Why WebM Will Raise Costs for YouTube — And Everyone Else


Google’s decision to kill support for H.264 in its Chrome browser has many scratching their heads and wondering why it would do so. One popular theory going around the blogosphere Wednesday was that Google is switching to its open source WebM/VP8 format as a way to lower costs for YouTube.

The idea is that by consolidating its video file formats, Google could save massive amounts of money on infrastructure costs. (There’s a somewhat related theory that Google will use YouTube as a way to increase adoption of VP8 by moving all of its video assets to the open source format and “forcing” consumers to use supporting browsers.) But despite the move by Chrome, YouTube isn’t going WebM-only anytime soon, which means that supporting the new format will raise its costs, not lower them.

We’ve already discussed how Google’s decision to kick H.264 from its browser will raise costs for regular video publishers, but the same argument holds true for YouTube. Adding a new video format means re-encoding existing files, as well as adding a whole new group of files to store on its servers. YouTube has already begun this process, and nearly all its files are already WebM-compliant.

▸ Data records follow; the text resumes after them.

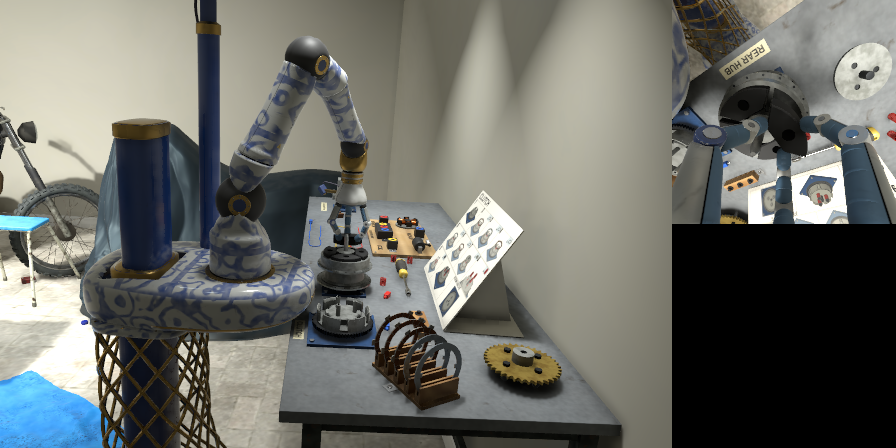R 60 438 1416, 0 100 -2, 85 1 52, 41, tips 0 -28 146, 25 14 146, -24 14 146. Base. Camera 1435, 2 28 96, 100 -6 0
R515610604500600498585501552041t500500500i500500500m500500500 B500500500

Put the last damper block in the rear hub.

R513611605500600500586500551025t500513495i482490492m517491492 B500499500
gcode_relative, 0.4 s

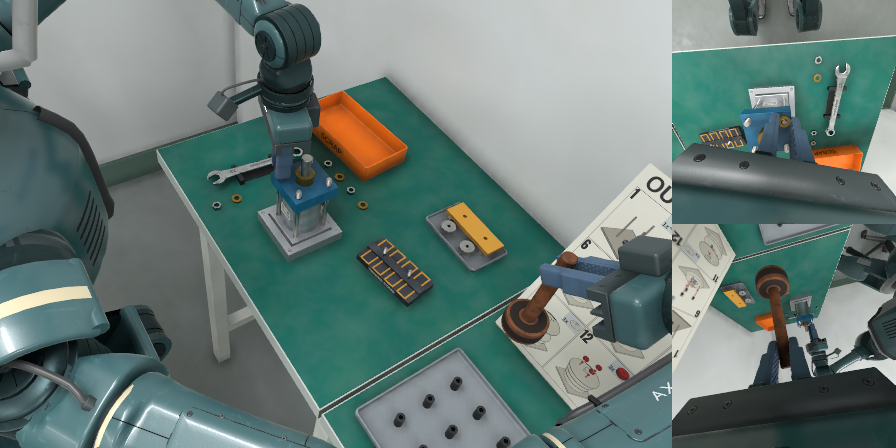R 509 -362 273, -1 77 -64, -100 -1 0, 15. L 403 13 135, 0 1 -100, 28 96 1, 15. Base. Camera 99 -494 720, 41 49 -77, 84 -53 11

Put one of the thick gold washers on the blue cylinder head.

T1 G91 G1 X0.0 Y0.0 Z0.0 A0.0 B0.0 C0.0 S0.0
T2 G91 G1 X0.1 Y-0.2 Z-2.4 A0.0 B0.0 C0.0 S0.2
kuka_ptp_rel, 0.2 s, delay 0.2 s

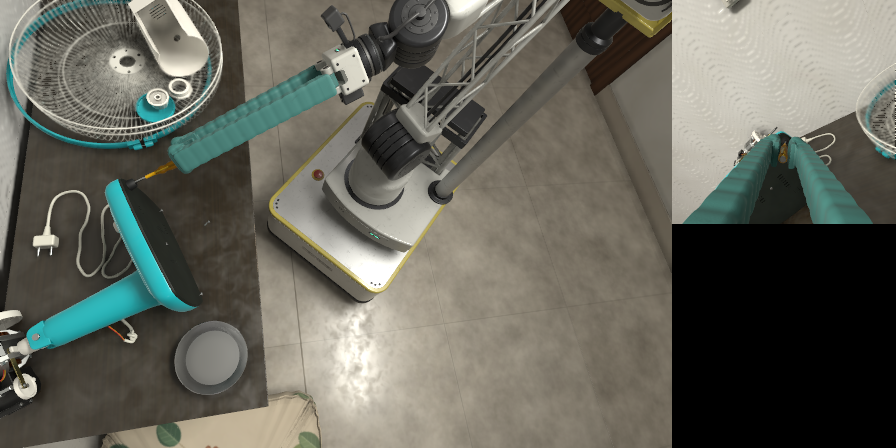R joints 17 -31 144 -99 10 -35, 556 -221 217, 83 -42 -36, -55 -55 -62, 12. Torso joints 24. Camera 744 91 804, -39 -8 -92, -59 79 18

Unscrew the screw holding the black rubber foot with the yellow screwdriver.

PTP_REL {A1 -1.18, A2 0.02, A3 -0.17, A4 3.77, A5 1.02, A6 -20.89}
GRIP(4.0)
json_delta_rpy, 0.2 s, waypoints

But in addition to creating a whole new video profile for all of the bajillions of videos it already hosts, YouTube would have to add the VP8 profile to all existing files uploaded. Since YouTube users upload an average of 35 hours of video each minute, that means adding considerable cost on the infrastructure side.

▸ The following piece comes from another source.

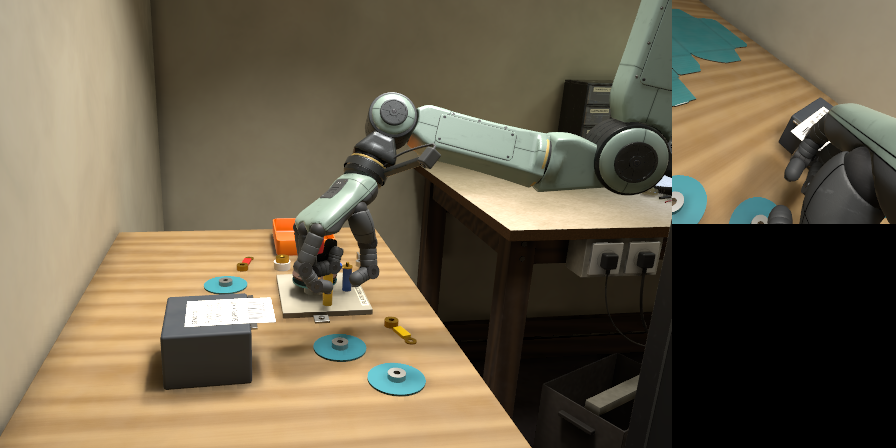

Those costs could be offset, it is argued, if YouTube rationalized the file formats it supports — that is, got rid of H.264 files — which would then free up all the infrastructure and resources currently being taken up by encoding and story those files. There’s just one problem: YouTube would never do that, nor would any rational online video company.

Let’s be clear: YouTube is in the media business, which means that it wants to be in front of the widest audience possible. This is the reason that YouTube has invested considerable time, energy and, most importantly, money to develop mobile applications and mobile web experiences, as well as getting its videos embedded on connected TVs and other devices in the living room. So YouTube would not simply “turn off” its H.264 streams and hope for the best. It would need to keep supporting those legacy files and encodes, simply because it would need to continue serving those files to users who want to see them, in whatever format they are capable of viewing them in.

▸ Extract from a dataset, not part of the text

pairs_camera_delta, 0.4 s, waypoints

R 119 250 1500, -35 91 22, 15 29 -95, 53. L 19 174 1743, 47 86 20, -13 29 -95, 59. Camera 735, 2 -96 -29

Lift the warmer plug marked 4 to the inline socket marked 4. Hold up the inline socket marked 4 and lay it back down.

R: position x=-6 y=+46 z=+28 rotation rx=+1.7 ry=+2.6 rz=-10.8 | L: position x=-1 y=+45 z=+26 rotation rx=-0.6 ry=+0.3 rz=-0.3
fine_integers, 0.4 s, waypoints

Perhaps more important than just its desktop footprint, though, is Google’s interest in serving videos to mobile phones and other connected devices. Today, due to H.264 hardware acceleration built into those devices, the YouTube needs to be able to serve H.264-encoded files. That is, if YouTube shut down H.264 streams, it wouldn’t just be cutting off unfortunate desktop users that opted for Safari or hadn’t upgraded to the most recent version of Firefox, it would be shutting itself off from a wide range of devices — including its own Android mobile handsets and Google TV devices — that don’t currently support VP8.

In short, there are many strategic reasons why Google Chrome might have dropped support for H.264, but lowering costs for YouTube isn’t one of them. The decision only gave YouTube, just like everyone else, more complexity to worry about.